13 July 2010

Berry Pickin'

We went to gather blueberries from East Tx yesterday.
No,not here.


The blueberries came all the way from Blueberry Hill Farms in Edom, TX, but we only had to drive to Richardson. It was all a bit clandestine - people coming and going from a non-descript office building under the DART tracks to get their berry fix. Well worth it though, we got to savor the results of a trip to the berry farm with no bending and reaching in the hot sun, no extra miles on the car and no delivery charges. Only $20 for a huge gallon bag of hand picked the same day, fresh, organic, juicy, wonderful berries. They said they'll be back with more (let me know if you want some - I can hook you up).

Bluberries growing on the city sidewalk!

Picked fresh!

We have gone to pick our own blueberries for a few summers now, but it didn't look like we were going to make it this year. I was so excited when I received the email that the berries would be coming to us instead.  

Claire made us a pie for breakfast!

10 July 2010

Pet Food Crisis

This morning we were out of dog food. And chicken food. And now cat food. The humans are in big trouble. A trip to the pet store and feed store is in our very near future, but in the meantime, I had to get creative with the snacks. The dogs had salad which was accepted eagerly, although some was put on the floor to be sorted through.

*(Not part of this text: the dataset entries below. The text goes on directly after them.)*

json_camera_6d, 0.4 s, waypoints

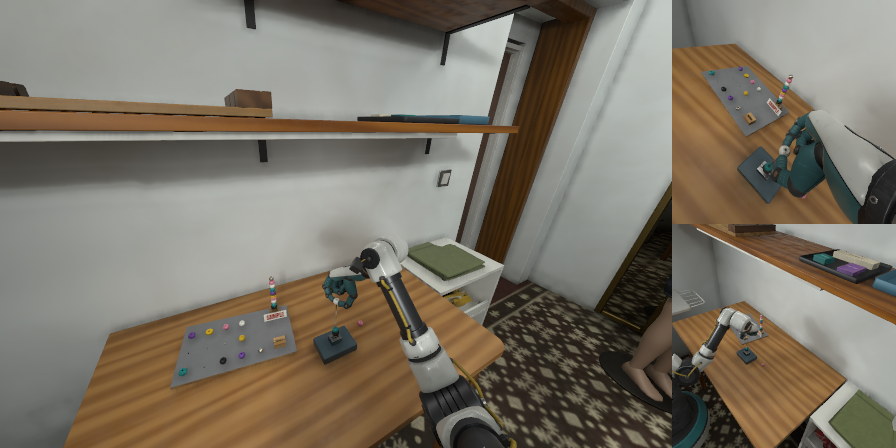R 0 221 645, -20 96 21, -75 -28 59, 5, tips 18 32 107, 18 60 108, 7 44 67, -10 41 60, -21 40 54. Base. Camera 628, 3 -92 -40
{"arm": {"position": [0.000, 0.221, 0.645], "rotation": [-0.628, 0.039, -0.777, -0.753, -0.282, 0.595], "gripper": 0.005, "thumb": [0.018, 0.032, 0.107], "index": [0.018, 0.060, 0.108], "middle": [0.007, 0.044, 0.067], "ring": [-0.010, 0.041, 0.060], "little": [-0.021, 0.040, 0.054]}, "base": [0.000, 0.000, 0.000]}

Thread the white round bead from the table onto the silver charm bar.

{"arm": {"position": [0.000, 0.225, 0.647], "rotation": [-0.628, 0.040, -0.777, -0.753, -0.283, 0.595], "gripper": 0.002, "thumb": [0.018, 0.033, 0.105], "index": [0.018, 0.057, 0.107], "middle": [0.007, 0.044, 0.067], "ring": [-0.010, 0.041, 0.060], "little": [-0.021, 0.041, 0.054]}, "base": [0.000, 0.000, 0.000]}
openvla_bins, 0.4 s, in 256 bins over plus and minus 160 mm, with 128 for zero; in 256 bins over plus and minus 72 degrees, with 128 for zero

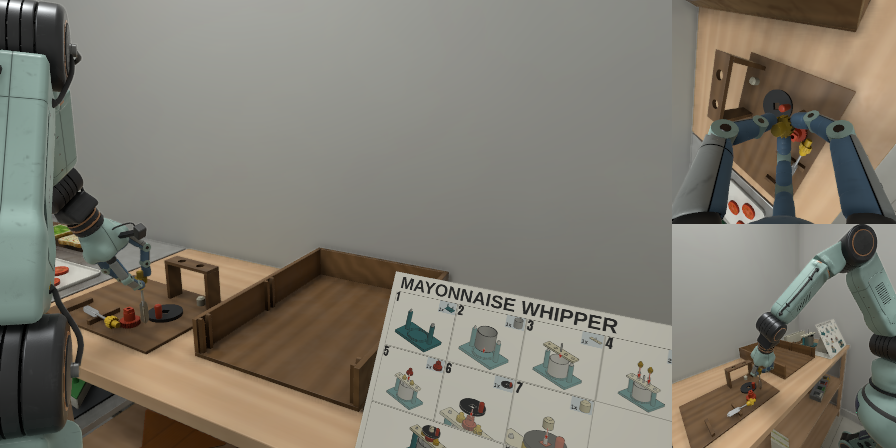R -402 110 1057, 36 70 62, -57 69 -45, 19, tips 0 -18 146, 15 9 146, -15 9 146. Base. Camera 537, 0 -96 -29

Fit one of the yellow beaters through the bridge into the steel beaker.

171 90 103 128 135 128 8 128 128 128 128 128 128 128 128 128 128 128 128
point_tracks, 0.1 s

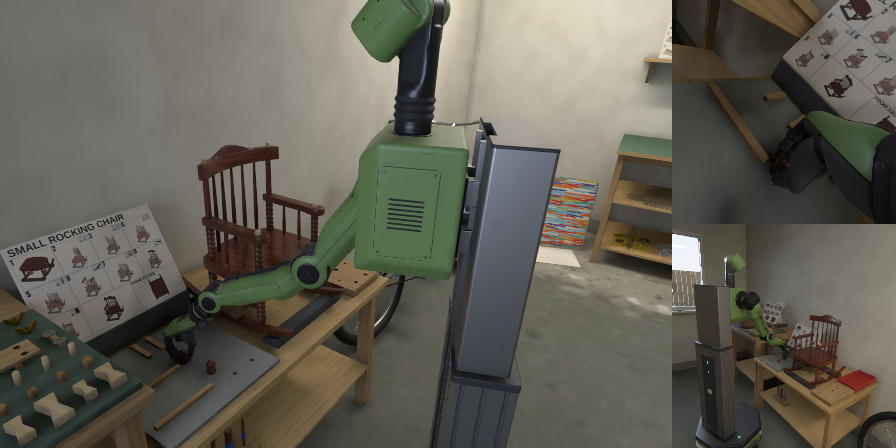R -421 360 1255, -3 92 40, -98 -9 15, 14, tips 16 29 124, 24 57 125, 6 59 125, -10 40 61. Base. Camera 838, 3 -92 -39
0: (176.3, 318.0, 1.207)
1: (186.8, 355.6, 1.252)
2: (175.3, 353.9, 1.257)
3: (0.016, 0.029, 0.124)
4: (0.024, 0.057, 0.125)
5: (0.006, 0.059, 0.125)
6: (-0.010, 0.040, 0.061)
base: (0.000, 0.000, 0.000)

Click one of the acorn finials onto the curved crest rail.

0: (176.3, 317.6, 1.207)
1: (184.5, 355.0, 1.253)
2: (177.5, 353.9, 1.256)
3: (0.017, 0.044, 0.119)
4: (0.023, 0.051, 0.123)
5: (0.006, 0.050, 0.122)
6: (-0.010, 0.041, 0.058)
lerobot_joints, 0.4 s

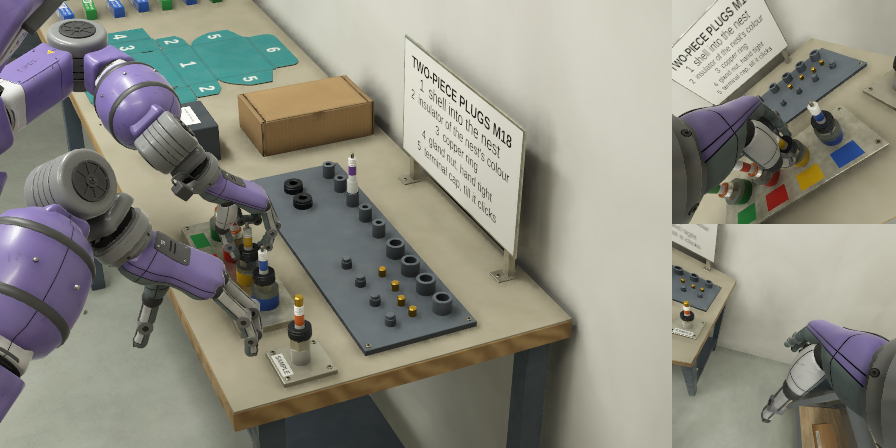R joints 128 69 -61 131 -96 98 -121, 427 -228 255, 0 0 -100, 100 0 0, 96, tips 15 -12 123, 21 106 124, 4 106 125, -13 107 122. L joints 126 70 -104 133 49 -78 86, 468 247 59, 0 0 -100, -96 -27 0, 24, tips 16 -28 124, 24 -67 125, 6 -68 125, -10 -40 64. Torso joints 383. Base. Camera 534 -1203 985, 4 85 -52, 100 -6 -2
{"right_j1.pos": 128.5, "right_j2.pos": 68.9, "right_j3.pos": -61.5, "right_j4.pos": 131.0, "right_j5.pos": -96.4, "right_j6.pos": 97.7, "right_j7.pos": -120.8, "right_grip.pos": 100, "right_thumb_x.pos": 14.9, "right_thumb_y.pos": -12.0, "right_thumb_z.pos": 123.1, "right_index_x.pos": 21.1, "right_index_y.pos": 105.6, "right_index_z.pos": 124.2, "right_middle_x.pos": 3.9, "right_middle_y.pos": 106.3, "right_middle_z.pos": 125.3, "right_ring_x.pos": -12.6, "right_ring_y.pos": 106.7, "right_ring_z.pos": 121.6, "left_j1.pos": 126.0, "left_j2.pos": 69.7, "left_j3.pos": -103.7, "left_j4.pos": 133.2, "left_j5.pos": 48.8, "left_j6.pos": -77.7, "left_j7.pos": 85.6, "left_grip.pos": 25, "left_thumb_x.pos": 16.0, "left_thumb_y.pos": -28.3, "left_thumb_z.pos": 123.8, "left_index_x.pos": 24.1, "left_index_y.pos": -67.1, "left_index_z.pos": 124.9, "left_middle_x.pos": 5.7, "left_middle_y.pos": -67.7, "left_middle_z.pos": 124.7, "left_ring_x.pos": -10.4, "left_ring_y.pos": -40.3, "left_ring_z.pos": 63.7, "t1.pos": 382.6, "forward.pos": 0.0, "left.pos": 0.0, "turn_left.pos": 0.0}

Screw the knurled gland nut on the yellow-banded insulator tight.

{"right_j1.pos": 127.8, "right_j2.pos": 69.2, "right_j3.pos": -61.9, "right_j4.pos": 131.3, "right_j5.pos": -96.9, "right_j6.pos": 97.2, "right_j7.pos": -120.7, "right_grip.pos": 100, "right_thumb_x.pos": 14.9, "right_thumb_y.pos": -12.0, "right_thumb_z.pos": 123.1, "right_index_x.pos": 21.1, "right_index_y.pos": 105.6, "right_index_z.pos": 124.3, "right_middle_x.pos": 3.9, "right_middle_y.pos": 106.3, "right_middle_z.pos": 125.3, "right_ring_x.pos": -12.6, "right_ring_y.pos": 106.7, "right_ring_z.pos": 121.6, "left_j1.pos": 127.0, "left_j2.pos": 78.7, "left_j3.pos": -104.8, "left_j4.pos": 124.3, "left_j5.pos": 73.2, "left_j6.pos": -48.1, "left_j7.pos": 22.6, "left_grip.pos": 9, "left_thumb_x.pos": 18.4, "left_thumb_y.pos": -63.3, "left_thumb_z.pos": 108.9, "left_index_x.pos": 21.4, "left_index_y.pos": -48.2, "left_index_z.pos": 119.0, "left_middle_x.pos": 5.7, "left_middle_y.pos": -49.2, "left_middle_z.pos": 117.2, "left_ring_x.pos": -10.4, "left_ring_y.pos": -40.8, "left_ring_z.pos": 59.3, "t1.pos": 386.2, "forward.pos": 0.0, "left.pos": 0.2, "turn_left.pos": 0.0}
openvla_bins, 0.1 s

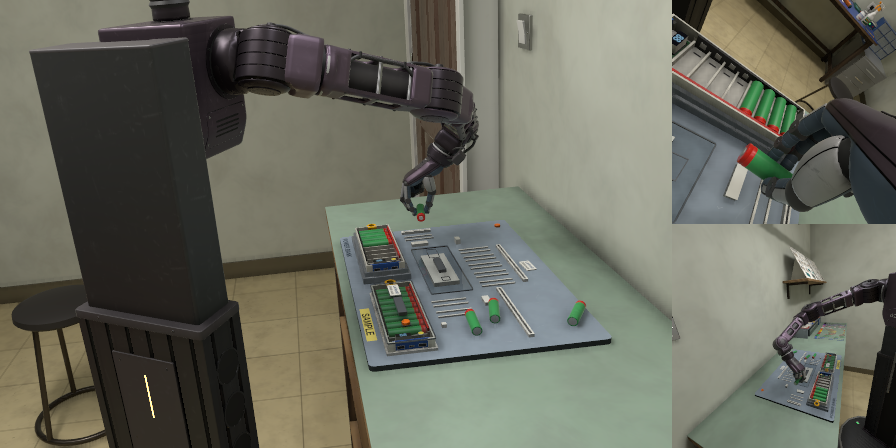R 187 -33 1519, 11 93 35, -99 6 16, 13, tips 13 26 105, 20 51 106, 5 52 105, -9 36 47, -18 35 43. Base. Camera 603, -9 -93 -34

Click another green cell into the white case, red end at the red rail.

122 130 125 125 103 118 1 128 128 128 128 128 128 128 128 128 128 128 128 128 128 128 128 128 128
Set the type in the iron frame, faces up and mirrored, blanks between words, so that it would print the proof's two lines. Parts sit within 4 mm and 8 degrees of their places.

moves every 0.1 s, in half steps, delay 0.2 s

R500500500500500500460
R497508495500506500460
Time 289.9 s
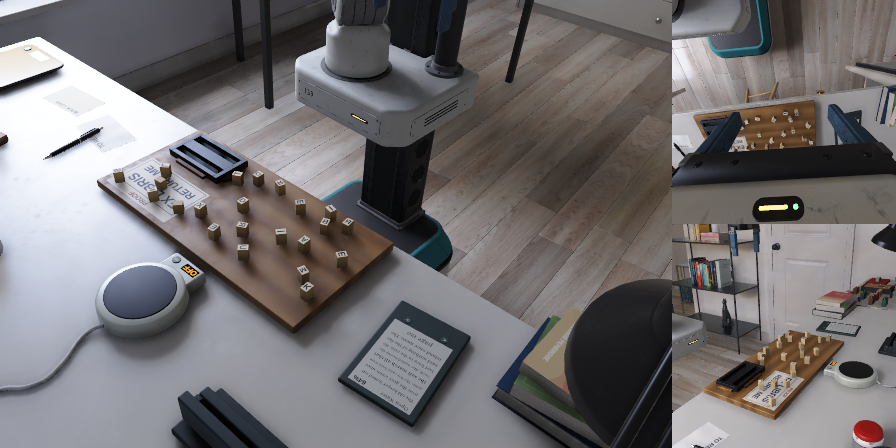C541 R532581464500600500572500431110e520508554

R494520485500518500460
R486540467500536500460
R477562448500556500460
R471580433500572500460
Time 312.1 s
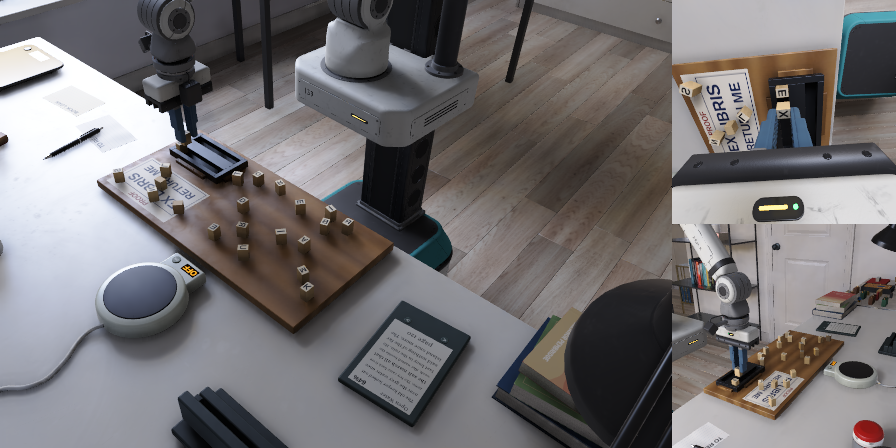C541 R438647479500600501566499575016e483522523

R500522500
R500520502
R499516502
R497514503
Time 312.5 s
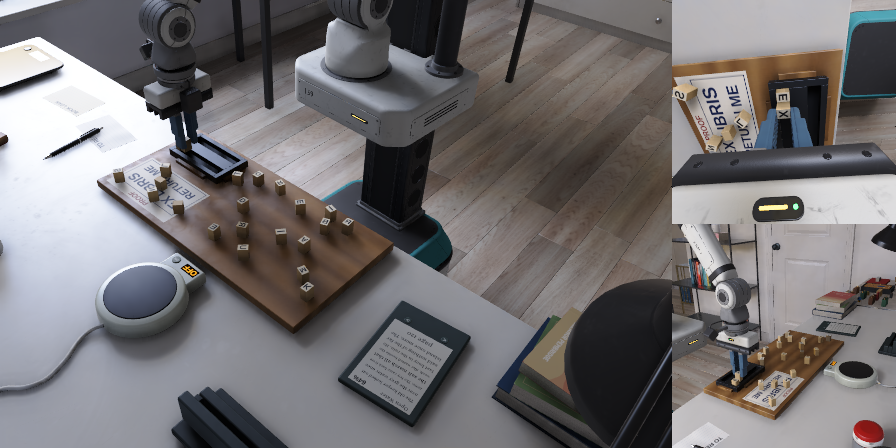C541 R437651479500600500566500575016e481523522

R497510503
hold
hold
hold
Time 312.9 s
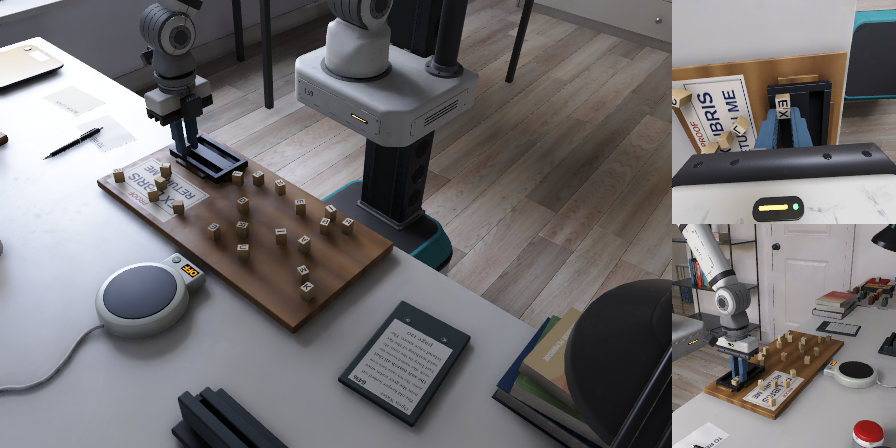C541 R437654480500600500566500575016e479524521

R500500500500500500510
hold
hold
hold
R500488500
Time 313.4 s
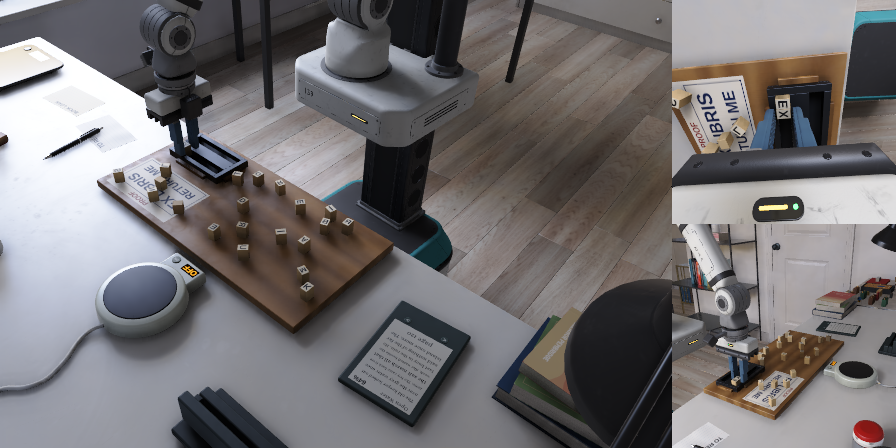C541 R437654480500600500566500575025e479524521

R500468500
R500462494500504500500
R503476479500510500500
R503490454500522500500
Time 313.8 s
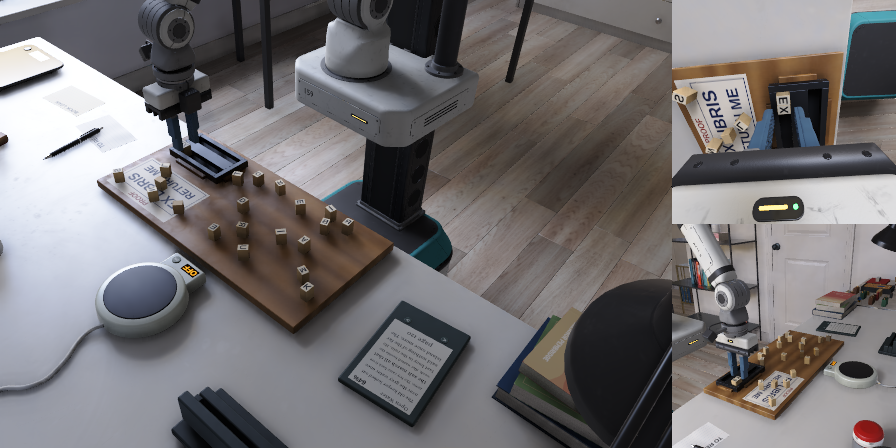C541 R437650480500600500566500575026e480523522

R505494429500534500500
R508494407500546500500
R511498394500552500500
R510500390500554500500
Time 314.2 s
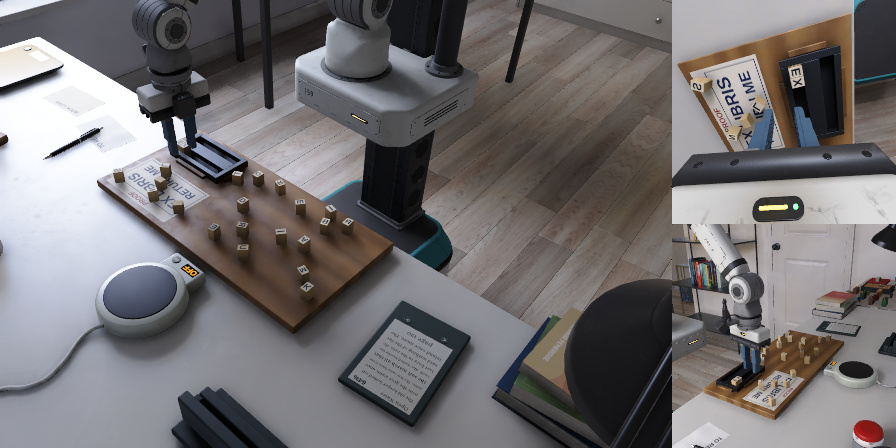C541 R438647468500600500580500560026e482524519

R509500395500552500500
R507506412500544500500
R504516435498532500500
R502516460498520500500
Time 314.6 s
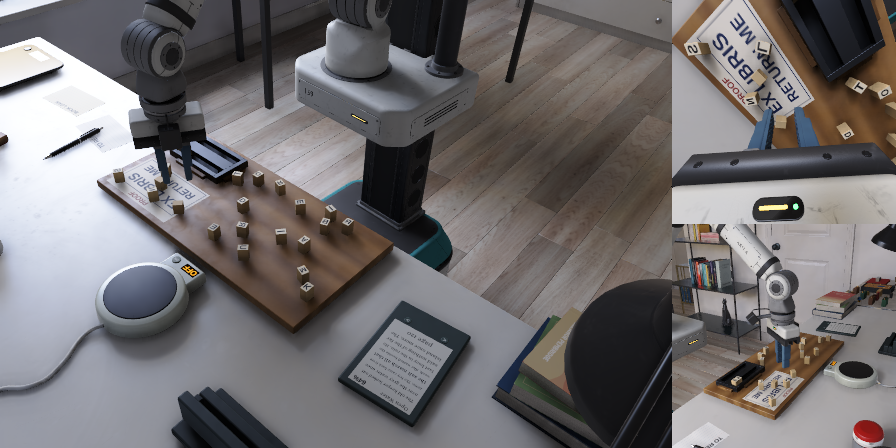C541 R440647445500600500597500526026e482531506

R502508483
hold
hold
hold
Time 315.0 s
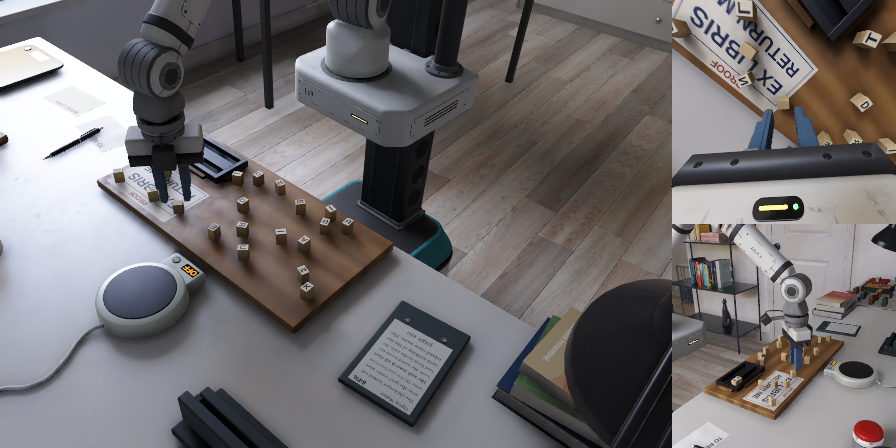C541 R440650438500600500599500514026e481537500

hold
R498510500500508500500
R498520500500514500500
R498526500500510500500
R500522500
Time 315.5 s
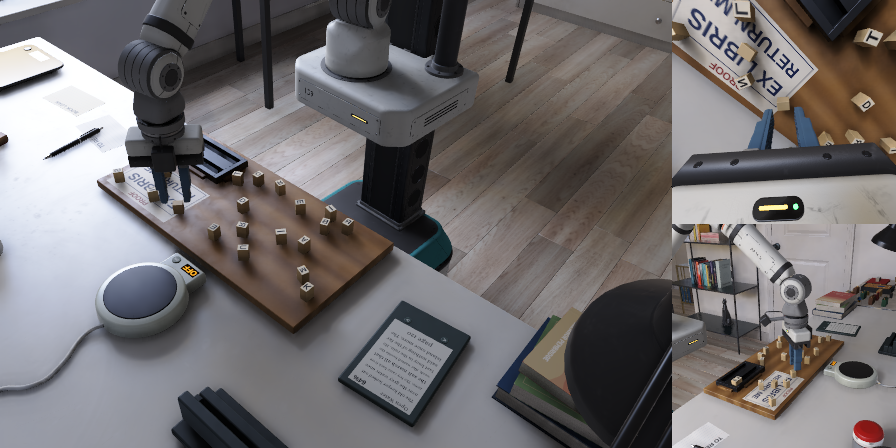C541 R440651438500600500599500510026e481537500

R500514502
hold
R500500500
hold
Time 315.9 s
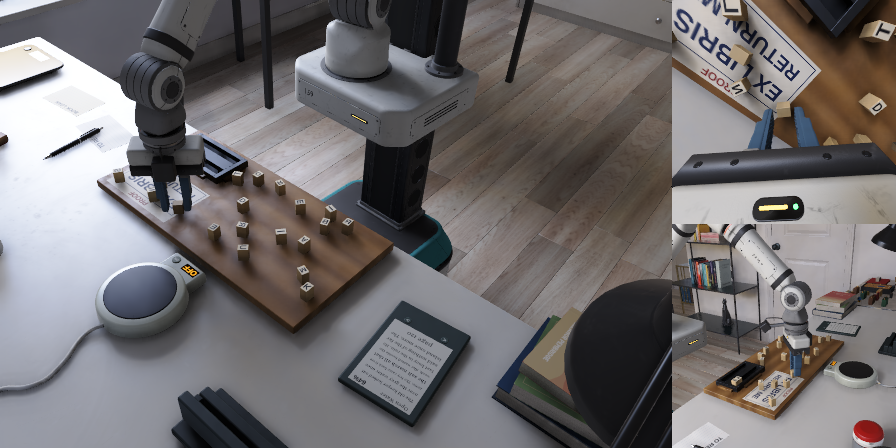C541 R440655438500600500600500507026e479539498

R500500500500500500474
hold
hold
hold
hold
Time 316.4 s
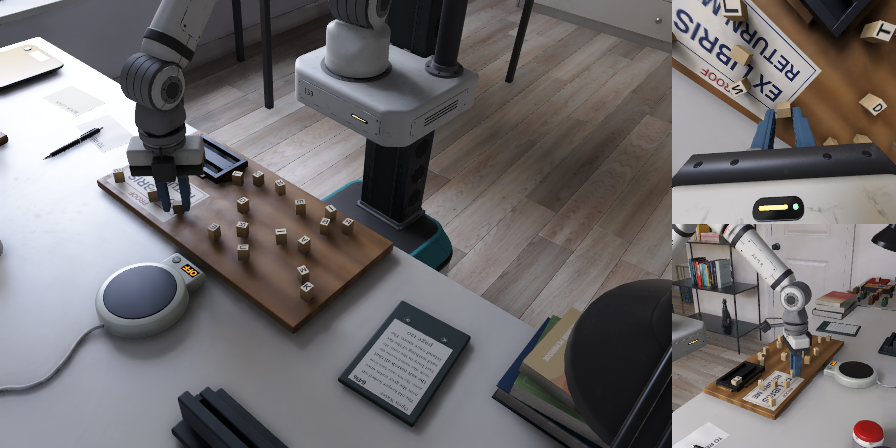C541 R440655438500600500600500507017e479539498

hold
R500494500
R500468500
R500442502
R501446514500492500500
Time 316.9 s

The chickens also had salad; they were very happy at this news. These used to be the ends of a watermelon. Chickens like watermelon.

The cats got lucky and polished off the last pouch of moist food in the cupboard (it was actually puppy food, but don't tell anyone).
I'd best be off to stock up before there's a mutiny at dinner time!

05 July 2010


There's nothing like a hurricane to put some excitment into a trip to the beach. A week or so before we planned to head down to the South Texas coast to Rockport, a large mass of clouds appeared in the weather forecast. Pretty soon these clouds were named Alex. One of the storm tracking models put landfall right on top of us. We weren't going to let that discourage us so off we went. The first few days of vacation included plenty of time watching the Weather Channel. The day before the storm hit, things got wild.
This is the bay coming over the sea wall. Note the electrical transformer in the foreground. We'll discuss it later.
Being the adventurous types, we found it necessary to go out for a drive during all of this. When we came home, the garage door didn't open. (This was the first clue). Perhaps it was stuck. The quiet house, lacking the hum of the air conditioner and refrigerator confirmed the real story - the power was out. It was still light so we were not concerned, surely it will come back on soon. At dusk we decided to look for flashlights. No. Back to the HEB. After a lovely candlelight dinner off the grill (aha, not electric) we called it a night.
I opened one eye in the morning to search for small red lights on various plugged in things. No. House still quiet. Coffee maker requires electricity - not good. Maybe it will be back on when we return from the restaurant. No. Whoever decided that it was a good idea to install a transformer five feet from the bay was not planning ahead. This is a coastal town where there might be some expectation of high waves. The guys who were out all night working on it agreed that it was not such great planning. Thanks to their hard work, the power finally came on. 24 hours after going off.   
Alex ended up as a category 1 hurricane that hit about 250 miles south of us. The outer bands of the storm were quite large and covered a huge area. The high water and flooding was extensive.